Виталий Леопольдович смотрит на меня, на Юру, снова на меня. Он не спешит, он предлагает нам прежде выяснить ситуацию.
— Юра не в курсе. Нужна кооперативная… просто купить… без обмена…
Хозяин отечески улыбается мне, я не понимаю его улыбки и улыбаюсь в ответ, я тоже воспитанный человек.
— Видимо, — говорит он мягко, — наш общий друг… — полупоклон в сторону Юры, — … не совсем верно информировал вас о характере моих занятий, и мне не остается ничего другого, как просветить вас.
Он поднимается с кресла, обходит Юру, заходит ему за спину. С приятным скрипом отворяется дверца шкафа красного дерева, вся в резьбе и позолоте, внутри — ящички, пронумерованные, с шифрами.
Профессионально-театральный жест, легкое прикосновение к скрытому механизму, и один из ящичков медленно выползает вперед и замирает.

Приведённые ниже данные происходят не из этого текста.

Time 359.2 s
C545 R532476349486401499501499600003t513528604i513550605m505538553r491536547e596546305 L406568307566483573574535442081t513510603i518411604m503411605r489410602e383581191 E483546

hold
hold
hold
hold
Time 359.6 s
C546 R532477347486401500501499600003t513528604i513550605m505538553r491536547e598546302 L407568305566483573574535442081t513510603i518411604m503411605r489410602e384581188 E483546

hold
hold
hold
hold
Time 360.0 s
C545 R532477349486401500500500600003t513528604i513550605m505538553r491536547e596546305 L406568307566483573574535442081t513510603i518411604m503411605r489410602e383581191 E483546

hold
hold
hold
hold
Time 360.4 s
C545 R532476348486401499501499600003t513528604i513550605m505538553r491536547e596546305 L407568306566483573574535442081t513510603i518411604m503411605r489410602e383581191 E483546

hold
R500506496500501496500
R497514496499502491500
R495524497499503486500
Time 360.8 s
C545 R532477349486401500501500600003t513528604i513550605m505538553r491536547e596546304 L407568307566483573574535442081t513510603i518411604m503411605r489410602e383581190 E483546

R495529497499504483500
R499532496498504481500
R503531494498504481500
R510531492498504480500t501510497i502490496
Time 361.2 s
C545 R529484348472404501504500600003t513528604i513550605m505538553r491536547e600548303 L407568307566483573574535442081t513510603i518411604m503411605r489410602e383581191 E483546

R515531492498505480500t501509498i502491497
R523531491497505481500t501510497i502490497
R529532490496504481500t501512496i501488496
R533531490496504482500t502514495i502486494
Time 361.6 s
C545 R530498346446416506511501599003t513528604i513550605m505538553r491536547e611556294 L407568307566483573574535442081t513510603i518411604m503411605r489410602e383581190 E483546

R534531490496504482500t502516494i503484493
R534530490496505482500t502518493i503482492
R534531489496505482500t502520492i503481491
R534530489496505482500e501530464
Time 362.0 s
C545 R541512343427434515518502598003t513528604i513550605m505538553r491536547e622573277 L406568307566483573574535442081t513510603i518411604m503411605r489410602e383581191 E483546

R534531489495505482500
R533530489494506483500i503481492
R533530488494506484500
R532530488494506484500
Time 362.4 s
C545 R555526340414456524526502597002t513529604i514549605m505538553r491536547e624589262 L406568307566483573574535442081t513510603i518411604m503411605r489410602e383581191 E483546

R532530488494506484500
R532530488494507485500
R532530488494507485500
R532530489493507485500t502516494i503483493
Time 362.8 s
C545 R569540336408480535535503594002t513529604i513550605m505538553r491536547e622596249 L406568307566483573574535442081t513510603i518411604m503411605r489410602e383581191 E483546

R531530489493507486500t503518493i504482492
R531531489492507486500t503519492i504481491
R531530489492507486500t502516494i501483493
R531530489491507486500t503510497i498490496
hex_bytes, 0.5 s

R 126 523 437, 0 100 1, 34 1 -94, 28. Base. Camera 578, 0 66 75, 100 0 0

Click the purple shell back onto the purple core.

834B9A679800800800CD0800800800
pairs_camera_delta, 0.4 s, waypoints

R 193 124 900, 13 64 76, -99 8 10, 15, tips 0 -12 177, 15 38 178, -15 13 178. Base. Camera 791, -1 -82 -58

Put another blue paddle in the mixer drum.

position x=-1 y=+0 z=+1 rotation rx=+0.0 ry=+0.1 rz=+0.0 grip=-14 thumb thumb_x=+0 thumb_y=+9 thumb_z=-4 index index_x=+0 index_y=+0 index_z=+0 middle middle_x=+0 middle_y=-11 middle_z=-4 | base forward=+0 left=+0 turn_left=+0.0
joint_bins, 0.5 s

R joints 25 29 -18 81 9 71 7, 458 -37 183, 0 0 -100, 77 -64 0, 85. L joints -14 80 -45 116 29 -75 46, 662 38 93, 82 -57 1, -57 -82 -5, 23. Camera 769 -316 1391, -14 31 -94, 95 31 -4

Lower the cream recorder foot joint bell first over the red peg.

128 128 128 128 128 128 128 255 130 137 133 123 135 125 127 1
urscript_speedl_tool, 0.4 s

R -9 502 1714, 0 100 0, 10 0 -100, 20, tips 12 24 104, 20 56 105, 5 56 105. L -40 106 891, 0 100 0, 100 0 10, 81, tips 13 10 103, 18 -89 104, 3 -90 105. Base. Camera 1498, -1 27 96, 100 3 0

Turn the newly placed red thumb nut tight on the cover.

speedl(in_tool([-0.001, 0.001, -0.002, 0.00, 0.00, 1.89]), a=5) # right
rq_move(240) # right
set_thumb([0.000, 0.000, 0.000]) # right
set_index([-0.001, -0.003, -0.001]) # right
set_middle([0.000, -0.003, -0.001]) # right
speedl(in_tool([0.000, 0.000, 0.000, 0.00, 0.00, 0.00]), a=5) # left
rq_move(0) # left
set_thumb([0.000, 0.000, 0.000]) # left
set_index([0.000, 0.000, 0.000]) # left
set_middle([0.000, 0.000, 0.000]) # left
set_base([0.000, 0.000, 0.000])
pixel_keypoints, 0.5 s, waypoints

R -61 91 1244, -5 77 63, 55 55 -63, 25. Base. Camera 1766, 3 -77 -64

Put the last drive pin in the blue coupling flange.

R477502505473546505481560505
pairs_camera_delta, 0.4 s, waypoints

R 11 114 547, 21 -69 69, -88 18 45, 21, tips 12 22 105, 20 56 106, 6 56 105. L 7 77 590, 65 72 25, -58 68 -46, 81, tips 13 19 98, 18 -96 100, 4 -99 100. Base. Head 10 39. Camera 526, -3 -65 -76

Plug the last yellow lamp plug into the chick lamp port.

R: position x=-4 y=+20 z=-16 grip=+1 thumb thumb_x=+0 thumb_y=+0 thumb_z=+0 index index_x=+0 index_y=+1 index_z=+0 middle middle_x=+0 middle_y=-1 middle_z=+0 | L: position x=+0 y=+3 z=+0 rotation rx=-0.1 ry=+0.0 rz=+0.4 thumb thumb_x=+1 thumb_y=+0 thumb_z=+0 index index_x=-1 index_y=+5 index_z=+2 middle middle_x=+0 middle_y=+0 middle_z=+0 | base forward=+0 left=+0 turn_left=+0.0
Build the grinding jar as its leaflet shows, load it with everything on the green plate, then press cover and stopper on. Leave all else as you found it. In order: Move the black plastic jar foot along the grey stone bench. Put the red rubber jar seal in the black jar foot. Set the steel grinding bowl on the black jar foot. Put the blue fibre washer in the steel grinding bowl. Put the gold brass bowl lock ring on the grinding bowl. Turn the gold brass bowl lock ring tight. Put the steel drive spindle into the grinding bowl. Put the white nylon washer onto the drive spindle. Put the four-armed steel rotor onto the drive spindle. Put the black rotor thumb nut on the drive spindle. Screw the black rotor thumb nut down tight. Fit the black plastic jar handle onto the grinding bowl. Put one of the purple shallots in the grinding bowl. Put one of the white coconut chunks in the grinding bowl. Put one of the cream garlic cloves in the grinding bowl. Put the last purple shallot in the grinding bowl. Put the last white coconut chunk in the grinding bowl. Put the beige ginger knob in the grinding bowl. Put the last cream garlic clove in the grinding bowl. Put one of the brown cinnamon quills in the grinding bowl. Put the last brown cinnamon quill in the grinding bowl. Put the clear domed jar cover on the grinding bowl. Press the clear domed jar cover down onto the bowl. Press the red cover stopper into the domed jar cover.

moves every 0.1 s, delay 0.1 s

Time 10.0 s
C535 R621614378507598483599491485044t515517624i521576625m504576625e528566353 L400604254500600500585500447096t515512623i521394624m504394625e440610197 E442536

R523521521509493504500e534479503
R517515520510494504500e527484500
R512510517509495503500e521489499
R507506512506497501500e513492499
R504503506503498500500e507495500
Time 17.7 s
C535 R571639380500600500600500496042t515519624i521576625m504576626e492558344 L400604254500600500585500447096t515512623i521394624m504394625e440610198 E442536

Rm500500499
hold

Такое впечатление, что из него сейчас начнут автоматически выдвигаться карточки или какие-нибудь перфокарты.
Виталий Леопольдович двумя перстами извлекает карточку и, почти не глядя на нее, говорит:
— Для примера — вариант. Имеются: трехкомнатная квартира в Кузьминках и однокомнатная на Водном Стадионе. Требуются: двухкомнатная в Замоскворечье и двухкомнатная, допустим, в центре. В этом секторе сто пятьдесят карточек, это досье на данный вариант. Задача для ЭВМ, но ЭВМ бессильна против прихотей людских, потому как существуют: этаж, солнечная сторона, изолированность, планировка, телефон, совмещенность санузлов, звукопроницаемость, соседи, лифт. Вот, молодой человек, какие проблемы я решаю. А что предлагаете мне вы?
Незаметное движение пальцев, и ящичек уплывает внутрь, почти мелодично скрипит дверца. Виталий Леопольдович снова обходит Юру, у которого на лице восторг, и садится в свое кресло.